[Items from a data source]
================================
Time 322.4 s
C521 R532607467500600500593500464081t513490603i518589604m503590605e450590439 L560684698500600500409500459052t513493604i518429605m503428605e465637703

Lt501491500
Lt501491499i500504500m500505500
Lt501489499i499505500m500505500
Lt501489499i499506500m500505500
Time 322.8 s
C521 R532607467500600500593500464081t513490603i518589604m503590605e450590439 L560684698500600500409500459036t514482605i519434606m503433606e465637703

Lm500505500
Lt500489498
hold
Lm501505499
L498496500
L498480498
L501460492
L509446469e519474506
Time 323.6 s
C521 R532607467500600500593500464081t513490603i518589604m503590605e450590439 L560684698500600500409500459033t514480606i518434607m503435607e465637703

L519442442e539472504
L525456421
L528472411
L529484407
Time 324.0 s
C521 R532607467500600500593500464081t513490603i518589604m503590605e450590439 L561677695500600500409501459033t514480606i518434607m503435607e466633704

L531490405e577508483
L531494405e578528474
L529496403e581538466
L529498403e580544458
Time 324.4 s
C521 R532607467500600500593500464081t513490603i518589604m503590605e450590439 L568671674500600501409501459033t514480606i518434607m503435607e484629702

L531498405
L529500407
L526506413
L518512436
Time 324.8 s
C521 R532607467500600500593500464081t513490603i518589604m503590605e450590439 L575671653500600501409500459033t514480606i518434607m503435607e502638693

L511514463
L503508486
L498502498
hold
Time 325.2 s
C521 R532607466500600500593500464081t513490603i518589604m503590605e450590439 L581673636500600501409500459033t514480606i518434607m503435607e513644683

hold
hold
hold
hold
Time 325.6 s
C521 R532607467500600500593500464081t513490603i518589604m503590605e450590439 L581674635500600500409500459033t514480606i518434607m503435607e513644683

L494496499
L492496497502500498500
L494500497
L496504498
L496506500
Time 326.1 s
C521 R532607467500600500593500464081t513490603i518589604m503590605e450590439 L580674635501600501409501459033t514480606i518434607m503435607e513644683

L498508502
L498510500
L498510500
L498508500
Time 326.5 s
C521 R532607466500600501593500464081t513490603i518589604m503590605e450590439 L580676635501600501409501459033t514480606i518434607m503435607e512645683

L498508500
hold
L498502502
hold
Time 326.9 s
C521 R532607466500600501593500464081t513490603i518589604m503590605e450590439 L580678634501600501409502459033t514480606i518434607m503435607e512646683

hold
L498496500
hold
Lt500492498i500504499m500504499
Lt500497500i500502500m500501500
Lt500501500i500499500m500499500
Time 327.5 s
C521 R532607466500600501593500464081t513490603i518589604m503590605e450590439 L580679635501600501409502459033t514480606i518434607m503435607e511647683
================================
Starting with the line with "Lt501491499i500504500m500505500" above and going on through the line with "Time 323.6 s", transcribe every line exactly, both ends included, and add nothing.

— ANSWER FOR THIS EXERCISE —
Lt501491499i500504500m500505500
Lt501489499i499505500m500505500
Lt501489499i499506500m500505500
Time 322.8 s
C521 R532607467500600500593500464081t513490603i518589604m503590605e450590439 L560684698500600500409500459036t514482605i519434606m503433606e465637703

Lm500505500
Lt500489498
hold
Lm501505499
L498496500
L498480498
L501460492
L509446469e519474506
Time 323.6 s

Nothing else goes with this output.